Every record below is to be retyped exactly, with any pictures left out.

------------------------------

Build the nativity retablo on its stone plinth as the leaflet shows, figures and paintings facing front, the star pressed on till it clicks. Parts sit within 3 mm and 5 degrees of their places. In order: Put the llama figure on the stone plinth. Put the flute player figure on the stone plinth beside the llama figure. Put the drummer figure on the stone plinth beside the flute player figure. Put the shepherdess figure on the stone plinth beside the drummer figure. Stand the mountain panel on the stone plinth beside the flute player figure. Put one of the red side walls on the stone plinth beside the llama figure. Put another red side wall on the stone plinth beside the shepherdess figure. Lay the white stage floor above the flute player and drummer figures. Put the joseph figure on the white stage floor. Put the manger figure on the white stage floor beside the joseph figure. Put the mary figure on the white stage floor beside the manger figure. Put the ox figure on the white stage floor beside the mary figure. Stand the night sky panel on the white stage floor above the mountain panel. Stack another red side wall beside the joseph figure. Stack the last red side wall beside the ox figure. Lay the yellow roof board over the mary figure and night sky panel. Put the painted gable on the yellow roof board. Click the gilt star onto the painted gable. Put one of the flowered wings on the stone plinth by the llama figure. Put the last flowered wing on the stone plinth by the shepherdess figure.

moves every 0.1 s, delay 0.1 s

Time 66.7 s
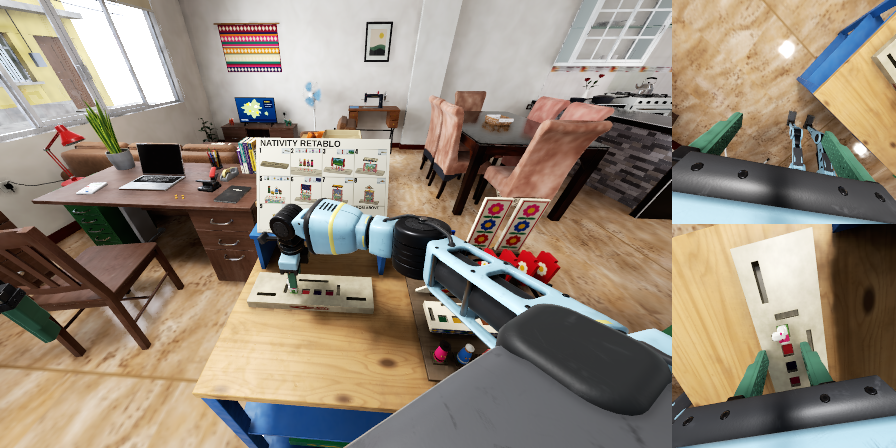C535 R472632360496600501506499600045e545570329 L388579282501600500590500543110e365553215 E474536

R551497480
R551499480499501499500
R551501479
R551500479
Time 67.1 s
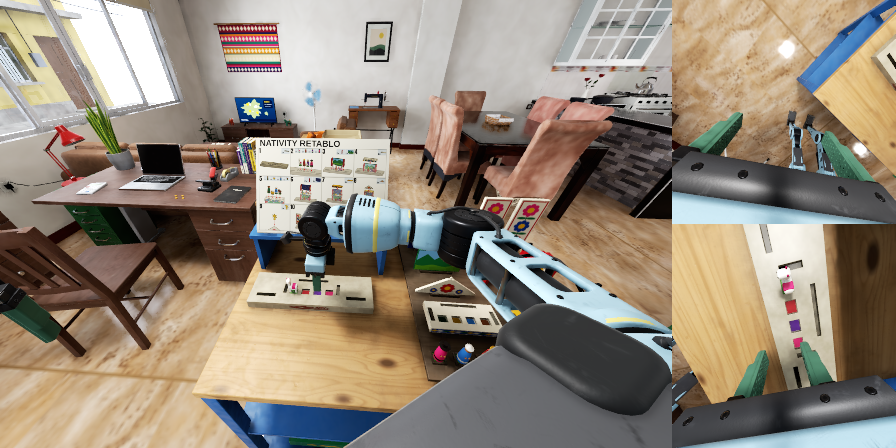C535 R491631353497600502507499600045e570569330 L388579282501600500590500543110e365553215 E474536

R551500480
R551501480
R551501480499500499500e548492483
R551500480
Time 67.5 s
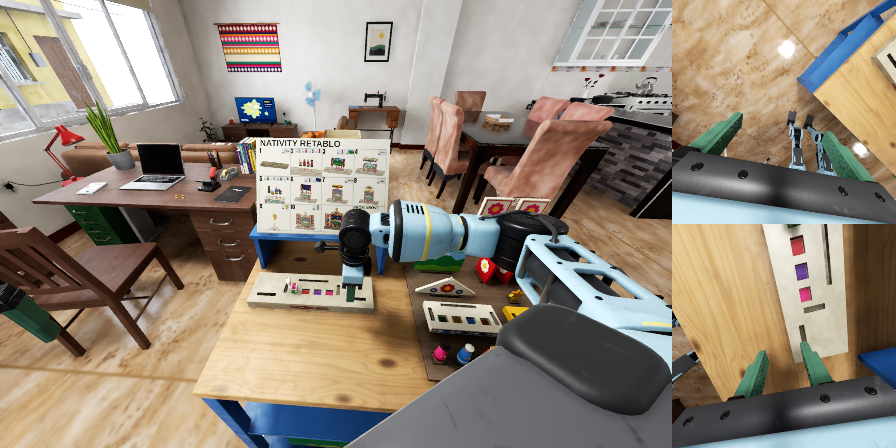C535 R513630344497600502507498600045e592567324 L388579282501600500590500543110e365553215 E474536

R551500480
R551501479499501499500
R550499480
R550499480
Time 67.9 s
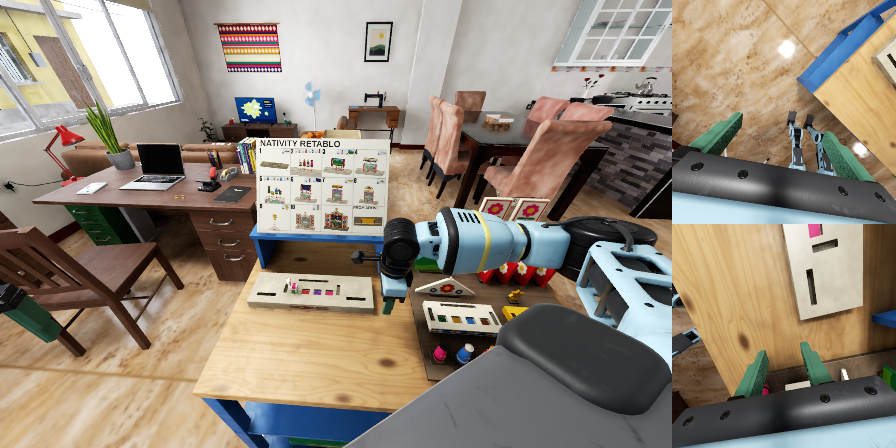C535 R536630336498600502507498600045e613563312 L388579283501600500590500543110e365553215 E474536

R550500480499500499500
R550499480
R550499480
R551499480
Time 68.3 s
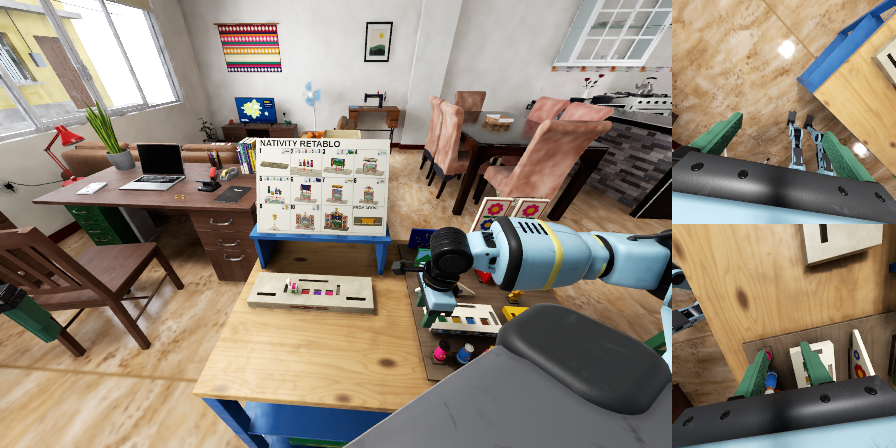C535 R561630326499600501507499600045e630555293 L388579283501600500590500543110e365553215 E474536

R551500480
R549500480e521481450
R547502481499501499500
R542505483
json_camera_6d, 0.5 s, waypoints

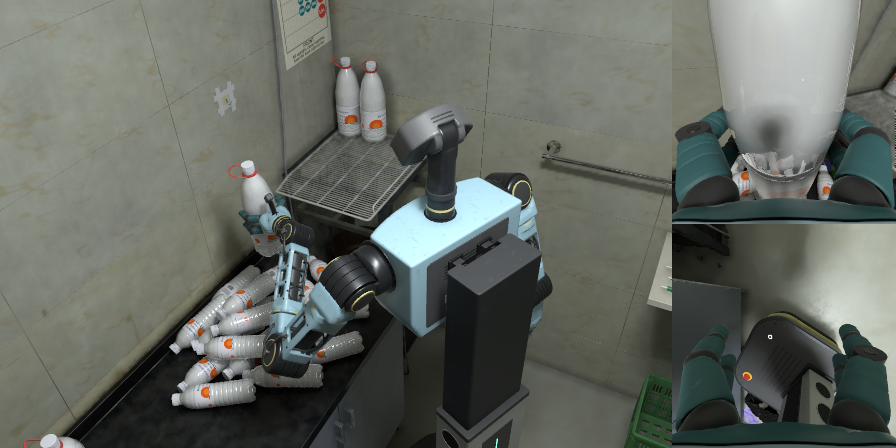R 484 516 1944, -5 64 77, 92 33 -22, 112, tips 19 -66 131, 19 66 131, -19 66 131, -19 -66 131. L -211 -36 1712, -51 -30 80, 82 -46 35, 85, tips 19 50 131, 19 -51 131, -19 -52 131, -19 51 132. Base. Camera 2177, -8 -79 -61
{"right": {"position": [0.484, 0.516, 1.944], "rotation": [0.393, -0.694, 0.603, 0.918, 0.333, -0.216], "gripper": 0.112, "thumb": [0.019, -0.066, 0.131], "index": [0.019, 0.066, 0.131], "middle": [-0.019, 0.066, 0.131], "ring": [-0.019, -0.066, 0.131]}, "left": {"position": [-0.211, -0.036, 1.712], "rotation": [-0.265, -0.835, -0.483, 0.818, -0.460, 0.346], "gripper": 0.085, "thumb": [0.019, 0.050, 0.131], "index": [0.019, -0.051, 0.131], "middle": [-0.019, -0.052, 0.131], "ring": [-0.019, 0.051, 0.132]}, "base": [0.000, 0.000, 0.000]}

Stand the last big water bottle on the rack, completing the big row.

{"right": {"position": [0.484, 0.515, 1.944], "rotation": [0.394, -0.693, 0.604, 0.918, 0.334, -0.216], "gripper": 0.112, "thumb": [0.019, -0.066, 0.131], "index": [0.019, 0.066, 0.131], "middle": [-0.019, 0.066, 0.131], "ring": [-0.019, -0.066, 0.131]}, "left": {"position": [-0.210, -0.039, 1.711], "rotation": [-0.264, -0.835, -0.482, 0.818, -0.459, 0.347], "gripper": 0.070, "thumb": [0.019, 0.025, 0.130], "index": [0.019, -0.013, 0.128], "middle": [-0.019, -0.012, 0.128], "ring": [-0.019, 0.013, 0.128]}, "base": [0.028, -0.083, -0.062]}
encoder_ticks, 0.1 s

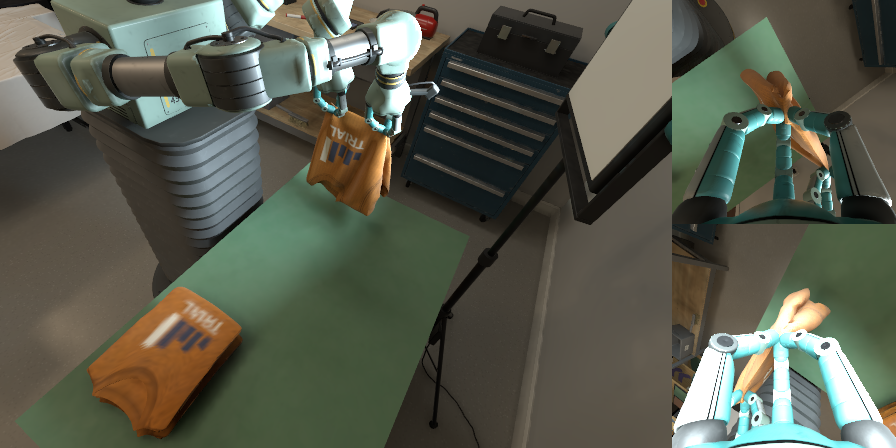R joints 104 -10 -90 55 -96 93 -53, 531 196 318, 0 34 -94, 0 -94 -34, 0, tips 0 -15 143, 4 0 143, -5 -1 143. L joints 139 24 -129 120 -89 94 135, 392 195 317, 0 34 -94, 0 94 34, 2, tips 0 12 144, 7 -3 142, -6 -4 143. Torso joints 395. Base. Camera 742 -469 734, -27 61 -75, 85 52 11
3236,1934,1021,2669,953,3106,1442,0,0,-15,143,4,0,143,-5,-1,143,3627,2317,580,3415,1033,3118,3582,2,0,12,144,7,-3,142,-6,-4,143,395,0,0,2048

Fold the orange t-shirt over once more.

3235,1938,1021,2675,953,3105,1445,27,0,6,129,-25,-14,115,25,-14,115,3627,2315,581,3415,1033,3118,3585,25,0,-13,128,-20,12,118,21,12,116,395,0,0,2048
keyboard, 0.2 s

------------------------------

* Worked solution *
Build the nativity retablo on its stone plinth as the leaflet shows, figures and paintings facing front, the star pressed on till it clicks. Parts sit within 3 mm and 5 degrees of their places. In order: Put the llama figure on the stone plinth. Put the flute player figure on the stone plinth beside the llama figure. Put the drummer figure on the stone plinth beside the flute player figure. Put the shepherdess figure on the stone plinth beside the drummer figure. Stand the mountain panel on the stone plinth beside the flute player figure. Put one of the red side walls on the stone plinth beside the llama figure. Put another red side wall on the stone plinth beside the shepherdess figure. Lay the white stage floor above the flute player and drummer figures. Put the joseph figure on the white stage floor. Put the manger figure on the white stage floor beside the joseph figure. Put the mary figure on the white stage floor beside the manger figure. Put the ox figure on the white stage floor beside the mary figure. Stand the night sky panel on the white stage floor above the mountain panel. Stack another red side wall beside the joseph figure. Stack the last red side wall beside the ox figure. Lay the yellow roof board over the mary figure and night sky panel. Put the painted gable on the yellow roof board. Click the gilt star onto the painted gable. Put one of the flowered wings on the stone plinth by the llama figure. Put the last flowered wing on the stone plinth by the shepherdess figure.

moves every 0.1 s, delay 0.1 s

Time 66.7 s
C535 R472632360496600501506499600045e545570329 L388579282501600500590500543110e365553215 E474536

R551497480
R551499480499501499500
R551501479
R551500479
Time 67.1 s
C535 R491631353497600502507499600045e570569330 L388579282501600500590500543110e365553215 E474536

R551500480
R551501480
R551501480499500499500e548492483
R551500480
Time 67.5 s
C535 R513630344497600502507498600045e592567324 L388579282501600500590500543110e365553215 E474536

R551500480
R551501479499501499500
R550499480
R550499480
Time 67.9 s
C535 R536630336498600502507498600045e613563312 L388579283501600500590500543110e365553215 E474536

R550500480499500499500
R550499480
R550499480
R551499480
Time 68.3 s
C535 R561630326499600501507499600045e630555293 L388579283501600500590500543110e365553215 E474536

R551500480
R549500480e521481450
R547502481499501499500
R542505483
json_camera_6d, 0.5 s, waypoints

R 484 516 1944, -5 64 77, 92 33 -22, 112, tips 19 -66 131, 19 66 131, -19 66 131, -19 -66 131. L -211 -36 1712, -51 -30 80, 82 -46 35, 85, tips 19 50 131, 19 -51 131, -19 -52 131, -19 51 132. Base. Camera 2177, -8 -79 -61
{"right": {"position": [0.484, 0.516, 1.944], "rotation": [0.393, -0.694, 0.603, 0.918, 0.333, -0.216], "gripper": 0.112, "thumb": [0.019, -0.066, 0.131], "index": [0.019, 0.066, 0.131], "middle": [-0.019, 0.066, 0.131], "ring": [-0.019, -0.066, 0.131]}, "left": {"position": [-0.211, -0.036, 1.712], "rotation": [-0.265, -0.835, -0.483, 0.818, -0.460, 0.346], "gripper": 0.085, "thumb": [0.019, 0.050, 0.131], "index": [0.019, -0.051, 0.131], "middle": [-0.019, -0.052, 0.131], "ring": [-0.019, 0.051, 0.132]}, "base": [0.000, 0.000, 0.000]}

Stand the last big water bottle on the rack, completing the big row.

{"right": {"position": [0.484, 0.515, 1.944], "rotation": [0.394, -0.693, 0.604, 0.918, 0.334, -0.216], "gripper": 0.112, "thumb": [0.019, -0.066, 0.131], "index": [0.019, 0.066, 0.131], "middle": [-0.019, 0.066, 0.131], "ring": [-0.019, -0.066, 0.131]}, "left": {"position": [-0.210, -0.039, 1.711], "rotation": [-0.264, -0.835, -0.482, 0.818, -0.459, 0.347], "gripper": 0.070, "thumb": [0.019, 0.025, 0.130], "index": [0.019, -0.013, 0.128], "middle": [-0.019, -0.012, 0.128], "ring": [-0.019, 0.013, 0.128]}, "base": [0.028, -0.083, -0.062]}
encoder_ticks, 0.1 s

R joints 104 -10 -90 55 -96 93 -53, 531 196 318, 0 34 -94, 0 -94 -34, 0, tips 0 -15 143, 4 0 143, -5 -1 143. L joints 139 24 -129 120 -89 94 135, 392 195 317, 0 34 -94, 0 94 34, 2, tips 0 12 144, 7 -3 142, -6 -4 143. Torso joints 395. Base. Camera 742 -469 734, -27 61 -75, 85 52 11
3236,1934,1021,2669,953,3106,1442,0,0,-15,143,4,0,143,-5,-1,143,3627,2317,580,3415,1033,3118,3582,2,0,12,144,7,-3,142,-6,-4,143,395,0,0,2048

Fold the orange t-shirt over once more.

3235,1938,1021,2675,953,3105,1445,27,0,6,129,-25,-14,115,25,-14,115,3627,2315,581,3415,1033,3118,3585,25,0,-13,128,-20,12,118,21,12,116,395,0,0,2048
keyboard, 0.2 s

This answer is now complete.